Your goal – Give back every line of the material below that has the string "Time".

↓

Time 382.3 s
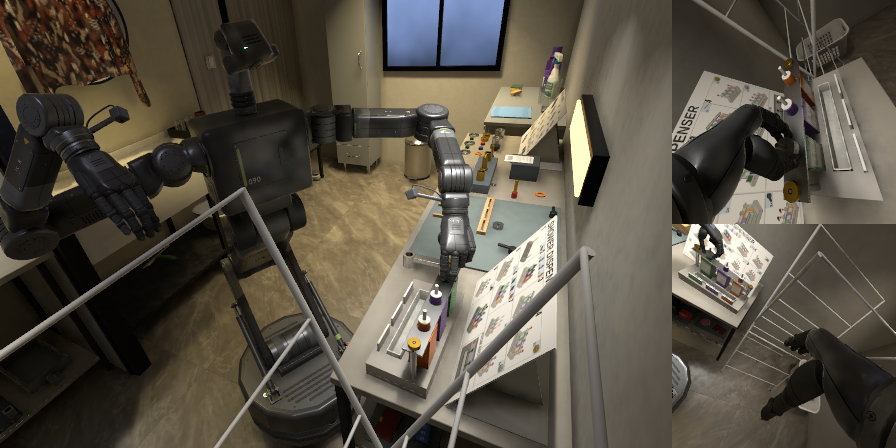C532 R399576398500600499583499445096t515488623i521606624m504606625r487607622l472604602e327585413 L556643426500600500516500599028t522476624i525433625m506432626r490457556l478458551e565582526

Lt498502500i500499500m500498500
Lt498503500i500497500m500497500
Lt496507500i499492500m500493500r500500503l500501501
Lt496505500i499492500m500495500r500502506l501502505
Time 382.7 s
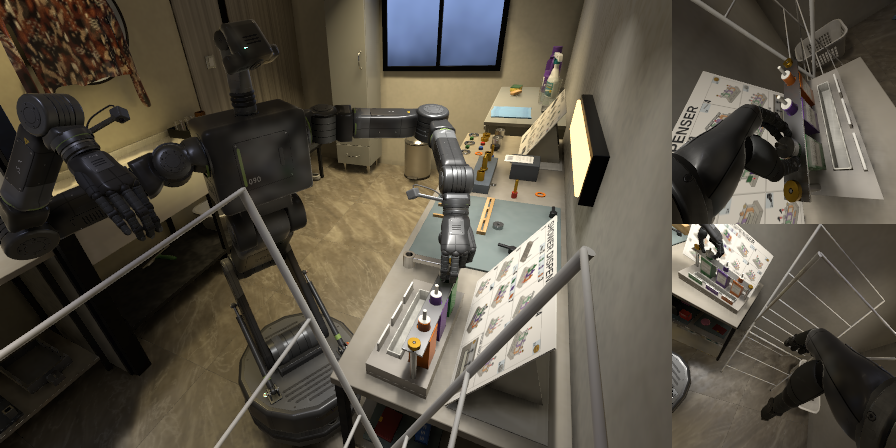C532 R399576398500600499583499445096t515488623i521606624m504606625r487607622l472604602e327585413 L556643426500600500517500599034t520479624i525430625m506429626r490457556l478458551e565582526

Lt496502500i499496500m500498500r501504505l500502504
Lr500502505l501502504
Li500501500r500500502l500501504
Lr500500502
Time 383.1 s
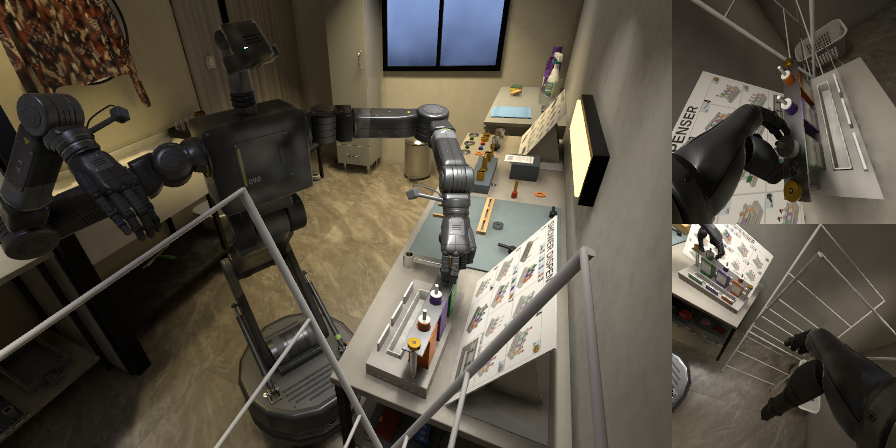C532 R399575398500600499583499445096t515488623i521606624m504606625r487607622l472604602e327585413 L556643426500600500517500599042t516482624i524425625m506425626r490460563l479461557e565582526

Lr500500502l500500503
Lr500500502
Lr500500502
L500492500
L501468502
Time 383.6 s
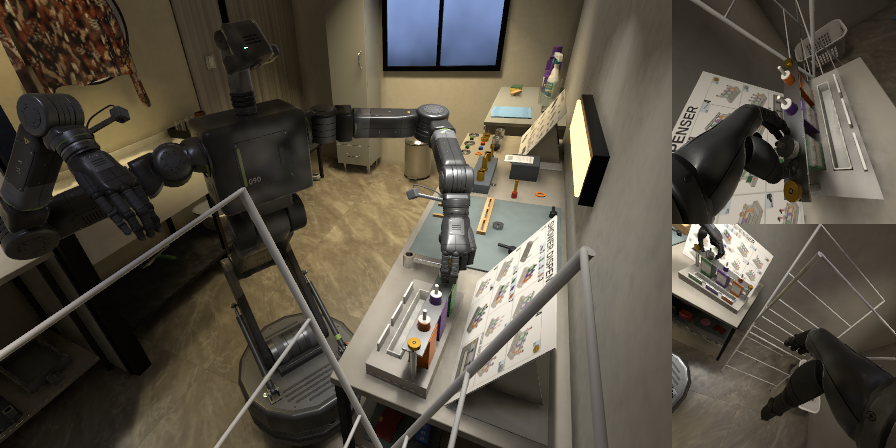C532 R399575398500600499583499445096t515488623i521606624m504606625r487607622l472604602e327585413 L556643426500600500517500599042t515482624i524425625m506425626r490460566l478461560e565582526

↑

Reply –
Time 382.3 s
Time 382.7 s
Time 383.1 s
Time 383.6 s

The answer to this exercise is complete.